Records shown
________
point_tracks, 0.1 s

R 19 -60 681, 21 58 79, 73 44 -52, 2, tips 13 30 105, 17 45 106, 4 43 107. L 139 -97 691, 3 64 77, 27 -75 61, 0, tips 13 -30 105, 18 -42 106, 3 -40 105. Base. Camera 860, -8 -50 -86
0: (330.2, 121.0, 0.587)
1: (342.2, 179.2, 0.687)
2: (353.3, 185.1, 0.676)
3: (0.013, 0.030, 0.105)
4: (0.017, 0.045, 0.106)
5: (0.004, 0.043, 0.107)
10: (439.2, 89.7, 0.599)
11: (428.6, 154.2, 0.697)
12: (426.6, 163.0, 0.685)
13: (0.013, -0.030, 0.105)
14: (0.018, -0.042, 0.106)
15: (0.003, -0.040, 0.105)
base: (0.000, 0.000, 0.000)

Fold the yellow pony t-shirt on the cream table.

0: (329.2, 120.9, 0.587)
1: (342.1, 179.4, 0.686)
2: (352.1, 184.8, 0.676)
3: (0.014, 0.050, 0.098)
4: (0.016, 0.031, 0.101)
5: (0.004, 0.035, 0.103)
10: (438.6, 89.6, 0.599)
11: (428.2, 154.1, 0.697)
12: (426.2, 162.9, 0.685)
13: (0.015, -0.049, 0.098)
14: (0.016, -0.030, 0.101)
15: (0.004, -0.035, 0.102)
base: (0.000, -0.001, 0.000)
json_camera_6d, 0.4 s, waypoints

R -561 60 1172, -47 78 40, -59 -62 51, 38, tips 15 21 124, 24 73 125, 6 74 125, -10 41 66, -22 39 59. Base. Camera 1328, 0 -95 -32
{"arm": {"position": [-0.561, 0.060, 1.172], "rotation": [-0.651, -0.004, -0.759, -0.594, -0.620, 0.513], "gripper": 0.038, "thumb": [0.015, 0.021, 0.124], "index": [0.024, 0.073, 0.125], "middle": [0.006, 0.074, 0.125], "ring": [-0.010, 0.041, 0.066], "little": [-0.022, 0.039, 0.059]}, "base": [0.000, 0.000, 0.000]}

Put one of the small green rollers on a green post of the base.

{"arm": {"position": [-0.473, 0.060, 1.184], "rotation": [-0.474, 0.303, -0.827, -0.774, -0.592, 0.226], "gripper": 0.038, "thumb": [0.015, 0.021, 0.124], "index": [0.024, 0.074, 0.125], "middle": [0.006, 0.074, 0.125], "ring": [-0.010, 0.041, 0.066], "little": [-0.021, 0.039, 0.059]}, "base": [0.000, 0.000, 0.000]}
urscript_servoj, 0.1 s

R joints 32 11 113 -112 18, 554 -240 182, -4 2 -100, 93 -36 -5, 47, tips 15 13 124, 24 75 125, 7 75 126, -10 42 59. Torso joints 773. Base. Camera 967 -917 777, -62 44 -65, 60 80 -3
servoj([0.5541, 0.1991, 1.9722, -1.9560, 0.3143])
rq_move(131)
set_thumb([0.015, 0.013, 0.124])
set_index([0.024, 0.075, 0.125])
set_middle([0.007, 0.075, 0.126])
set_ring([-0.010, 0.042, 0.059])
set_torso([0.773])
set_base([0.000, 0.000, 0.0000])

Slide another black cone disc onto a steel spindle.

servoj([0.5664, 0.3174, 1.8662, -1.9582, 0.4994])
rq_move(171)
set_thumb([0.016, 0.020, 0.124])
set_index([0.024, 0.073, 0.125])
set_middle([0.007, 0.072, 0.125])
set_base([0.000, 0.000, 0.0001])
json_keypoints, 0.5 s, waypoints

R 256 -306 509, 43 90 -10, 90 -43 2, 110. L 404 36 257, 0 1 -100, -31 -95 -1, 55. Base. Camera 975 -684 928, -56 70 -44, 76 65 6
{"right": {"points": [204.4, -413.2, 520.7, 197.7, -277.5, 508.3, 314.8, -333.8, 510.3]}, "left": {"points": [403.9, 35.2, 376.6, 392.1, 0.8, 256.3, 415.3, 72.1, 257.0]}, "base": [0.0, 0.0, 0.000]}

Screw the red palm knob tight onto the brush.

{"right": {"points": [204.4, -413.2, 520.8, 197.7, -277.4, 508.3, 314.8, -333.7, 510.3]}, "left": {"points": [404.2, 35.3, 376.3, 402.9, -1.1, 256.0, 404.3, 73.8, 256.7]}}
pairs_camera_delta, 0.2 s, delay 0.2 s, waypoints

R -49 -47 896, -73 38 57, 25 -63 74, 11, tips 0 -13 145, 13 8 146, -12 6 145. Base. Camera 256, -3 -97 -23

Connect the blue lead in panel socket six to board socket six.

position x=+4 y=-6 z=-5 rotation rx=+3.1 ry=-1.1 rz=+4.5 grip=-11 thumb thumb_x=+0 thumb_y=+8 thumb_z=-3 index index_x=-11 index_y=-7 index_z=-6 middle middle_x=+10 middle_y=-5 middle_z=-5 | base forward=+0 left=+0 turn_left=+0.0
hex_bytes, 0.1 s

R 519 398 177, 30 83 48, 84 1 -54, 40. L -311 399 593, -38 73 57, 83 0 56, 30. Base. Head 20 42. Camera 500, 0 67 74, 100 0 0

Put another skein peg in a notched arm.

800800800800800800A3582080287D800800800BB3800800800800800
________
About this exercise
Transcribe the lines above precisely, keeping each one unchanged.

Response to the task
point_tracks, 0.1 s

R 19 -60 681, 21 58 79, 73 44 -52, 2, tips 13 30 105, 17 45 106, 4 43 107. L 139 -97 691, 3 64 77, 27 -75 61, 0, tips 13 -30 105, 18 -42 106, 3 -40 105. Base. Camera 860, -8 -50 -86
0: (330.2, 121.0, 0.587)
1: (342.2, 179.2, 0.687)
2: (353.3, 185.1, 0.676)
3: (0.013, 0.030, 0.105)
4: (0.017, 0.045, 0.106)
5: (0.004, 0.043, 0.107)
10: (439.2, 89.7, 0.599)
11: (428.6, 154.2, 0.697)
12: (426.6, 163.0, 0.685)
13: (0.013, -0.030, 0.105)
14: (0.018, -0.042, 0.106)
15: (0.003, -0.040, 0.105)
base: (0.000, 0.000, 0.000)

Fold the yellow pony t-shirt on the cream table.

0: (329.2, 120.9, 0.587)
1: (342.1, 179.4, 0.686)
2: (352.1, 184.8, 0.676)
3: (0.014, 0.050, 0.098)
4: (0.016, 0.031, 0.101)
5: (0.004, 0.035, 0.103)
10: (438.6, 89.6, 0.599)
11: (428.2, 154.1, 0.697)
12: (426.2, 162.9, 0.685)
13: (0.015, -0.049, 0.098)
14: (0.016, -0.030, 0.101)
15: (0.004, -0.035, 0.102)
base: (0.000, -0.001, 0.000)
json_camera_6d, 0.4 s, waypoints

R -561 60 1172, -47 78 40, -59 -62 51, 38, tips 15 21 124, 24 73 125, 6 74 125, -10 41 66, -22 39 59. Base. Camera 1328, 0 -95 -32
{"arm": {"position": [-0.561, 0.060, 1.172], "rotation": [-0.651, -0.004, -0.759, -0.594, -0.620, 0.513], "gripper": 0.038, "thumb": [0.015, 0.021, 0.124], "index": [0.024, 0.073, 0.125], "middle": [0.006, 0.074, 0.125], "ring": [-0.010, 0.041, 0.066], "little": [-0.022, 0.039, 0.059]}, "base": [0.000, 0.000, 0.000]}

Put one of the small green rollers on a green post of the base.

{"arm": {"position": [-0.473, 0.060, 1.184], "rotation": [-0.474, 0.303, -0.827, -0.774, -0.592, 0.226], "gripper": 0.038, "thumb": [0.015, 0.021, 0.124], "index": [0.024, 0.074, 0.125], "middle": [0.006, 0.074, 0.125], "ring": [-0.010, 0.041, 0.066], "little": [-0.021, 0.039, 0.059]}, "base": [0.000, 0.000, 0.000]}
urscript_servoj, 0.1 s

R joints 32 11 113 -112 18, 554 -240 182, -4 2 -100, 93 -36 -5, 47, tips 15 13 124, 24 75 125, 7 75 126, -10 42 59. Torso joints 773. Base. Camera 967 -917 777, -62 44 -65, 60 80 -3
servoj([0.5541, 0.1991, 1.9722, -1.9560, 0.3143])
rq_move(131)
set_thumb([0.015, 0.013, 0.124])
set_index([0.024, 0.075, 0.125])
set_middle([0.007, 0.075, 0.126])
set_ring([-0.010, 0.042, 0.059])
set_torso([0.773])
set_base([0.000, 0.000, 0.0000])

Slide another black cone disc onto a steel spindle.

servoj([0.5664, 0.3174, 1.8662, -1.9582, 0.4994])
rq_move(171)
set_thumb([0.016, 0.020, 0.124])
set_index([0.024, 0.073, 0.125])
set_middle([0.007, 0.072, 0.125])
set_base([0.000, 0.000, 0.0001])
json_keypoints, 0.5 s, waypoints

R 256 -306 509, 43 90 -10, 90 -43 2, 110. L 404 36 257, 0 1 -100, -31 -95 -1, 55. Base. Camera 975 -684 928, -56 70 -44, 76 65 6
{"right": {"points": [204.4, -413.2, 520.7, 197.7, -277.5, 508.3, 314.8, -333.8, 510.3]}, "left": {"points": [403.9, 35.2, 376.6, 392.1, 0.8, 256.3, 415.3, 72.1, 257.0]}, "base": [0.0, 0.0, 0.000]}

Screw the red palm knob tight onto the brush.

{"right": {"points": [204.4, -413.2, 520.8, 197.7, -277.4, 508.3, 314.8, -333.7, 510.3]}, "left": {"points": [404.2, 35.3, 376.3, 402.9, -1.1, 256.0, 404.3, 73.8, 256.7]}}
pairs_camera_delta, 0.2 s, delay 0.2 s, waypoints

R -49 -47 896, -73 38 57, 25 -63 74, 11, tips 0 -13 145, 13 8 146, -12 6 145. Base. Camera 256, -3 -97 -23

Connect the blue lead in panel socket six to board socket six.

position x=+4 y=-6 z=-5 rotation rx=+3.1 ry=-1.1 rz=+4.5 grip=-11 thumb thumb_x=+0 thumb_y=+8 thumb_z=-3 index index_x=-11 index_y=-7 index_z=-6 middle middle_x=+10 middle_y=-5 middle_z=-5 | base forward=+0 left=+0 turn_left=+0.0
hex_bytes, 0.1 s

R 519 398 177, 30 83 48, 84 1 -54, 40. L -311 399 593, -38 73 57, 83 0 56, 30. Base. Head 20 42. Camera 500, 0 67 74, 100 0 0

Put another skein peg in a notched arm.

800800800800800800A3582080287D800800800BB3800800800800800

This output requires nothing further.